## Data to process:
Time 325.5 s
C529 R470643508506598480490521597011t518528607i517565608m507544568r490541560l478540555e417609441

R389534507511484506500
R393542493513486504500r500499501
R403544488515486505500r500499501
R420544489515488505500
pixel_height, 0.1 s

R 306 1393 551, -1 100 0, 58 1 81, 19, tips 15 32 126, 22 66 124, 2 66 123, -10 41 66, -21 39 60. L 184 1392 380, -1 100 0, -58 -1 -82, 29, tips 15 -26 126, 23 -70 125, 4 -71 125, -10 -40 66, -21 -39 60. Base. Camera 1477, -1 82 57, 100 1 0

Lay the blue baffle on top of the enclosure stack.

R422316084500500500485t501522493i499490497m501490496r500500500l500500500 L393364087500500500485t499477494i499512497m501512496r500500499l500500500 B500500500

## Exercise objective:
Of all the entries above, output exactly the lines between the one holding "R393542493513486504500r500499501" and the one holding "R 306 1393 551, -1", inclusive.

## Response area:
R393542493513486504500r500499501
R403544488515486505500r500499501
R420544489515488505500
pixel_height, 0.1 s

R 306 1393 551, -1 100 0, 58 1 81, 19, tips 15 32 126, 22 66 124, 2 66 123, -10 41 66, -21 39 60. L 184 1392 380, -1 100 0, -58 -1 -82, 29, tips 15 -26 126, 23 -70 125, 4 -71 125, -10 -40 66, -21 -39 60. Base. Camera 1477, -1 82 57, 100 1 0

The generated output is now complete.